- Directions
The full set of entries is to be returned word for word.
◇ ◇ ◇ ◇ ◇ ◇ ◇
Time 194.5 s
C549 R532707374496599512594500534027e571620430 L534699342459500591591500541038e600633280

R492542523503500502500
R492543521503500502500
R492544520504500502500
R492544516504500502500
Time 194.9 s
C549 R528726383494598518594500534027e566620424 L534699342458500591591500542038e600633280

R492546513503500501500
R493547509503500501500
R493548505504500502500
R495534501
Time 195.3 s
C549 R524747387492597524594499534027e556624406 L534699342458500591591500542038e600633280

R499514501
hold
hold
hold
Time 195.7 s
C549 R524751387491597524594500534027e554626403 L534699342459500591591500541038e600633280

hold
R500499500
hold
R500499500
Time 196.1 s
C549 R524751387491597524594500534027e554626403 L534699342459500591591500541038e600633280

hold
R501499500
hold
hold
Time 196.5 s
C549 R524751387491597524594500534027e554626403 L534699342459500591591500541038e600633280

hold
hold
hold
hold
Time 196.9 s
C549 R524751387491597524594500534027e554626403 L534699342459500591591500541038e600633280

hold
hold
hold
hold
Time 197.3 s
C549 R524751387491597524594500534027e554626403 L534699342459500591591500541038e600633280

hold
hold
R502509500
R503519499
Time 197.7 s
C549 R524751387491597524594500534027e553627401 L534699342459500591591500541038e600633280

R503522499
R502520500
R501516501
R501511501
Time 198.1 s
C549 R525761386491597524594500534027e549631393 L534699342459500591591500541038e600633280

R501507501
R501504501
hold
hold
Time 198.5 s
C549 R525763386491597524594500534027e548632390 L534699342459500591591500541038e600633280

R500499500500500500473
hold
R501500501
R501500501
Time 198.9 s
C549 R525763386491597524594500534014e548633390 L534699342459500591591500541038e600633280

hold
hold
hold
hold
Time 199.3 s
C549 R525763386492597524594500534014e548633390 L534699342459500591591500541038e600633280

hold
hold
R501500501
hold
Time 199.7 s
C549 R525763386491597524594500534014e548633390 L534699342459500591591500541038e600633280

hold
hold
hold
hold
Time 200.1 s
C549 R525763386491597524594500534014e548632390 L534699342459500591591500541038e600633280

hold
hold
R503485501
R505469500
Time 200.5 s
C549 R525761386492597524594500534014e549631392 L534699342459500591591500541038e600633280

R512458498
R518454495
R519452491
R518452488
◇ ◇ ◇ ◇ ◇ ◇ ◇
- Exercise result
Time 194.5 s
C549 R532707374496599512594500534027e571620430 L534699342459500591591500541038e600633280

R492542523503500502500
R492543521503500502500
R492544520504500502500
R492544516504500502500
Time 194.9 s
C549 R528726383494598518594500534027e566620424 L534699342458500591591500542038e600633280

R492546513503500501500
R493547509503500501500
R493548505504500502500
R495534501
Time 195.3 s
C549 R524747387492597524594499534027e556624406 L534699342458500591591500542038e600633280

R499514501
hold
hold
hold
Time 195.7 s
C549 R524751387491597524594500534027e554626403 L534699342459500591591500541038e600633280

hold
R500499500
hold
R500499500
Time 196.1 s
C549 R524751387491597524594500534027e554626403 L534699342459500591591500541038e600633280

hold
R501499500
hold
hold
Time 196.5 s
C549 R524751387491597524594500534027e554626403 L534699342459500591591500541038e600633280

hold
hold
hold
hold
Time 196.9 s
C549 R524751387491597524594500534027e554626403 L534699342459500591591500541038e600633280

hold
hold
hold
hold
Time 197.3 s
C549 R524751387491597524594500534027e554626403 L534699342459500591591500541038e600633280

hold
hold
R502509500
R503519499
Time 197.7 s
C549 R524751387491597524594500534027e553627401 L534699342459500591591500541038e600633280

R503522499
R502520500
R501516501
R501511501
Time 198.1 s
C549 R525761386491597524594500534027e549631393 L534699342459500591591500541038e600633280

R501507501
R501504501
hold
hold
Time 198.5 s
C549 R525763386491597524594500534027e548632390 L534699342459500591591500541038e600633280

R500499500500500500473
hold
R501500501
R501500501
Time 198.9 s
C549 R525763386491597524594500534014e548633390 L534699342459500591591500541038e600633280

hold
hold
hold
hold
Time 199.3 s
C549 R525763386492597524594500534014e548633390 L534699342459500591591500541038e600633280

hold
hold
R501500501
hold
Time 199.7 s
C549 R525763386491597524594500534014e548633390 L534699342459500591591500541038e600633280

hold
hold
hold
hold
Time 200.1 s
C549 R525763386491597524594500534014e548632390 L534699342459500591591500541038e600633280

hold
hold
R503485501
R505469500
Time 200.5 s
C549 R525761386492597524594500534014e549631392 L534699342459500591591500541038e600633280

R512458498
R518454495
R519452491
R518452488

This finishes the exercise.